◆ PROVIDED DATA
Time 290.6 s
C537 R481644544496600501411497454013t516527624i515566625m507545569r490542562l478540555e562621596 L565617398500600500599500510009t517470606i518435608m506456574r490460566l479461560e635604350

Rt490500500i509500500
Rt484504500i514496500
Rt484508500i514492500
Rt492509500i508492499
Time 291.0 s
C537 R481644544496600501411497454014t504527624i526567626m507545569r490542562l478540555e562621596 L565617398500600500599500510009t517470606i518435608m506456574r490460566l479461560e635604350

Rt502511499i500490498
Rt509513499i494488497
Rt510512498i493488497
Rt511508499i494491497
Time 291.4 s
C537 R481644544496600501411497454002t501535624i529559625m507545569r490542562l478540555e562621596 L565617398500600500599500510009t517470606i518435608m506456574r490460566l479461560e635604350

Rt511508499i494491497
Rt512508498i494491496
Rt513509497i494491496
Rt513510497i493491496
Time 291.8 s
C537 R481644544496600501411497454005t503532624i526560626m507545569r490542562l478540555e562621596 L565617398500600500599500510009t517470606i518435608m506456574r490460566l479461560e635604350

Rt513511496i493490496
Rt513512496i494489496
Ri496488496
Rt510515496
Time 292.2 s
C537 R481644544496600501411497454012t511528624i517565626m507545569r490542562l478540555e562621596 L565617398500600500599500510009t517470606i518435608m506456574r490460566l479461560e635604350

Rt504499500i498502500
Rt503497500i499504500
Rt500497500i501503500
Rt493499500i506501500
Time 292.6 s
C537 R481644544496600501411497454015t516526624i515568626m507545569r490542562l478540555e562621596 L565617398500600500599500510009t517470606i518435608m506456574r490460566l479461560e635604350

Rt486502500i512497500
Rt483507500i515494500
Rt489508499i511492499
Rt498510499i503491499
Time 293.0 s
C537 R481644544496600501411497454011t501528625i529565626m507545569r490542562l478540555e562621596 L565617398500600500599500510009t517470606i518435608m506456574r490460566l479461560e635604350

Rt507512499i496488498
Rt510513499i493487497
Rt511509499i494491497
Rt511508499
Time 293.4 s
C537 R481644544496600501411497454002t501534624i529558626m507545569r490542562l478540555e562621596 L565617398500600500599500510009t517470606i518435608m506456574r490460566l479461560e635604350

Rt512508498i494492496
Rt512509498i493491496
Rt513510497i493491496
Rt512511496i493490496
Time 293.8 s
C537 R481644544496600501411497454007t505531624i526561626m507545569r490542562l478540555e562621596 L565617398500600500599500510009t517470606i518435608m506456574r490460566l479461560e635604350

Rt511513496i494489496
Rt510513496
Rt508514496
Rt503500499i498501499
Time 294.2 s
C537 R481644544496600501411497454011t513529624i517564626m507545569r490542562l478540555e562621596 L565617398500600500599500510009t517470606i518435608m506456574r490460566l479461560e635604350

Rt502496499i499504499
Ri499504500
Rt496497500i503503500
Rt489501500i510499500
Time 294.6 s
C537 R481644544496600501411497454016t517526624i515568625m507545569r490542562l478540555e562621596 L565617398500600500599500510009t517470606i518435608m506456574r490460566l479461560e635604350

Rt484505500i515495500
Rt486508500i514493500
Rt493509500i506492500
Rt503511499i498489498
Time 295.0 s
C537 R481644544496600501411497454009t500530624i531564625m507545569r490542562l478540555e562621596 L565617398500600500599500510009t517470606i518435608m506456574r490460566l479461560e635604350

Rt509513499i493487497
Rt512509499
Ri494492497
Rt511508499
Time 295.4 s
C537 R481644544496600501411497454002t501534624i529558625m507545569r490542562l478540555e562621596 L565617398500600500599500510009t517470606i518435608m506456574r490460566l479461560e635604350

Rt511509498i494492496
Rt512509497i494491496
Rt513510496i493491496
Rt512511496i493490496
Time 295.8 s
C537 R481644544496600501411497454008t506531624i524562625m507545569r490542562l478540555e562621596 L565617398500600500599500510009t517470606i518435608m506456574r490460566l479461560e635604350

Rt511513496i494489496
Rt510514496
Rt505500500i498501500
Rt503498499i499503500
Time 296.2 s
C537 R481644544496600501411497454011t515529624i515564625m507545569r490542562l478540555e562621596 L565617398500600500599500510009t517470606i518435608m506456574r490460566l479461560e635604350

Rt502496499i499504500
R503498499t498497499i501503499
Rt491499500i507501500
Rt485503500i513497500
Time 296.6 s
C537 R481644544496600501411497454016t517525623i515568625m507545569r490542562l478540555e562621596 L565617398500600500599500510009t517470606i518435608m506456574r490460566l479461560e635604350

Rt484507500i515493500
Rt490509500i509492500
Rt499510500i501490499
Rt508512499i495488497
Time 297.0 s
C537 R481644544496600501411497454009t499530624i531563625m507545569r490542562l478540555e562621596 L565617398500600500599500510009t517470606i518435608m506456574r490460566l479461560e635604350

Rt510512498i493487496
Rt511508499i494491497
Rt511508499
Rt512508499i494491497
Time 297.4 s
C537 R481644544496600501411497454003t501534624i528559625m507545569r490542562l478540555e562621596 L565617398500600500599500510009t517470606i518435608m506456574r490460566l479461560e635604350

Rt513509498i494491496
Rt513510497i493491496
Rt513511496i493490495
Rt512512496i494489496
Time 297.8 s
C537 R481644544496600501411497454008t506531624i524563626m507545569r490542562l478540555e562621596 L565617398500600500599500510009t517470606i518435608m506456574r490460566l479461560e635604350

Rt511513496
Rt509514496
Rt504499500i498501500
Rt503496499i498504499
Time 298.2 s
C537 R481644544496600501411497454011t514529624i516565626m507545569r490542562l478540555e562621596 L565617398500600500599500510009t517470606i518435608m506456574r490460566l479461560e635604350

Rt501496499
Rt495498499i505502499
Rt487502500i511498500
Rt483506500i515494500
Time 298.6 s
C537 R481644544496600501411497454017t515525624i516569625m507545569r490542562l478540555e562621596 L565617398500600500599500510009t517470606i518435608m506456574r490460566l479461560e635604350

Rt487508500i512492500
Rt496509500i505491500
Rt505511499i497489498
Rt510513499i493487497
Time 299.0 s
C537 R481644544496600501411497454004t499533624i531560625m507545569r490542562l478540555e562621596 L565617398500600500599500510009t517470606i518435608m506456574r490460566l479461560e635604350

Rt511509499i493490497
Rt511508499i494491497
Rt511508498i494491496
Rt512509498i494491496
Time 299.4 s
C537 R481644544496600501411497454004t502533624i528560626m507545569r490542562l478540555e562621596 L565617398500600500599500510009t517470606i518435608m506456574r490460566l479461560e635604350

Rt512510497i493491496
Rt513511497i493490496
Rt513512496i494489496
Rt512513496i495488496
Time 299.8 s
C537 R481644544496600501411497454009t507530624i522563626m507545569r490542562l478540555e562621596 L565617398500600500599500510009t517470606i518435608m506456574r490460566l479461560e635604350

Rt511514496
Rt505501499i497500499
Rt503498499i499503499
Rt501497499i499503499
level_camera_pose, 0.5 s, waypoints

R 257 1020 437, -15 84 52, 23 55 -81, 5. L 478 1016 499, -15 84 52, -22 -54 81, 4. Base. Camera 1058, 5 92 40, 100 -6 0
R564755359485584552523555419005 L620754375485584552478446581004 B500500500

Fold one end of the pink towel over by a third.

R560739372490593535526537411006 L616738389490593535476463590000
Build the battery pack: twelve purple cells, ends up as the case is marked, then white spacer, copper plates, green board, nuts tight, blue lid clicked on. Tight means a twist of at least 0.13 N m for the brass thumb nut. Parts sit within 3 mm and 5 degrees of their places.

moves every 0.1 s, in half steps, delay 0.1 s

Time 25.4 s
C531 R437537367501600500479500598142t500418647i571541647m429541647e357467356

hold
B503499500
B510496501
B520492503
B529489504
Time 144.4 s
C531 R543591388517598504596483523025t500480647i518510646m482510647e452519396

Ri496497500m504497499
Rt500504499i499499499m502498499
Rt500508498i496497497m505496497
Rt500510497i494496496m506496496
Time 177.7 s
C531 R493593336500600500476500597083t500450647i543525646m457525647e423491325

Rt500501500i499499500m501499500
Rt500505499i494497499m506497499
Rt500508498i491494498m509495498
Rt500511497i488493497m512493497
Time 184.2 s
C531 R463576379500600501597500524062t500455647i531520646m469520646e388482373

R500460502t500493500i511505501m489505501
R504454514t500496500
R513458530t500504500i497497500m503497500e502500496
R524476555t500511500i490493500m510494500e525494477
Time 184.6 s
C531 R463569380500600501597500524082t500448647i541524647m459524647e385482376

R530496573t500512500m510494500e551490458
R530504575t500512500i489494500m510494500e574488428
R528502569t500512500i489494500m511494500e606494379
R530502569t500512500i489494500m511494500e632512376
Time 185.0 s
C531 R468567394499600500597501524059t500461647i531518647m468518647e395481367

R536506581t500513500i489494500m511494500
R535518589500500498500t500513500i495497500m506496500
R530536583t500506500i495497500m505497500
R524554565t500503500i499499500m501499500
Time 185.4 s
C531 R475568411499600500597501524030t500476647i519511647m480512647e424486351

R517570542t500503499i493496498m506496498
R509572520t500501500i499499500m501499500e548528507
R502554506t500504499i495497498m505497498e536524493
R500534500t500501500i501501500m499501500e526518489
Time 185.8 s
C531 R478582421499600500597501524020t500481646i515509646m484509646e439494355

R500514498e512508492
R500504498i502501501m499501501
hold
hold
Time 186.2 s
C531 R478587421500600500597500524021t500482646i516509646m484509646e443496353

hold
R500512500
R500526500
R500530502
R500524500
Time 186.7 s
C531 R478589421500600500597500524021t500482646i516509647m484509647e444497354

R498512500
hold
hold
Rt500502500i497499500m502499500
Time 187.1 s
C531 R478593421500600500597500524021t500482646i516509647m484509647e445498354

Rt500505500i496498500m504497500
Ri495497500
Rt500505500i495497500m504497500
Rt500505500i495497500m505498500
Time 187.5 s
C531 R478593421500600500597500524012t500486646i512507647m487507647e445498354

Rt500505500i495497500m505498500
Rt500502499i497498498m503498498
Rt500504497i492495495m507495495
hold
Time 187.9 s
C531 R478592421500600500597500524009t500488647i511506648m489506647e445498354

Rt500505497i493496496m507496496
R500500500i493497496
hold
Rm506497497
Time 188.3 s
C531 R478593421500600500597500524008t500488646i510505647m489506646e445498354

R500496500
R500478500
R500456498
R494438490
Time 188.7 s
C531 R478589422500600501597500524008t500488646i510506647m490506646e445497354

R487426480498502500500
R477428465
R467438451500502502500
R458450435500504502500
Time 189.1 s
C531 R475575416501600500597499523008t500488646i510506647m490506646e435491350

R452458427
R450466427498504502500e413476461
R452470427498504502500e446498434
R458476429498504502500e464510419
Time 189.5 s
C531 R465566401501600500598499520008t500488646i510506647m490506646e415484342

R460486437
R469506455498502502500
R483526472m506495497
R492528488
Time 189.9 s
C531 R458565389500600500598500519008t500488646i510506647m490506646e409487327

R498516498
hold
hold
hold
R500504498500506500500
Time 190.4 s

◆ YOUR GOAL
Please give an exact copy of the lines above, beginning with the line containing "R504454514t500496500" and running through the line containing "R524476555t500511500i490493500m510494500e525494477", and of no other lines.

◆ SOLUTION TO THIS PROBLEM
R504454514t500496500
R513458530t500504500i497497500m503497500e502500496
R524476555t500511500i490493500m510494500e525494477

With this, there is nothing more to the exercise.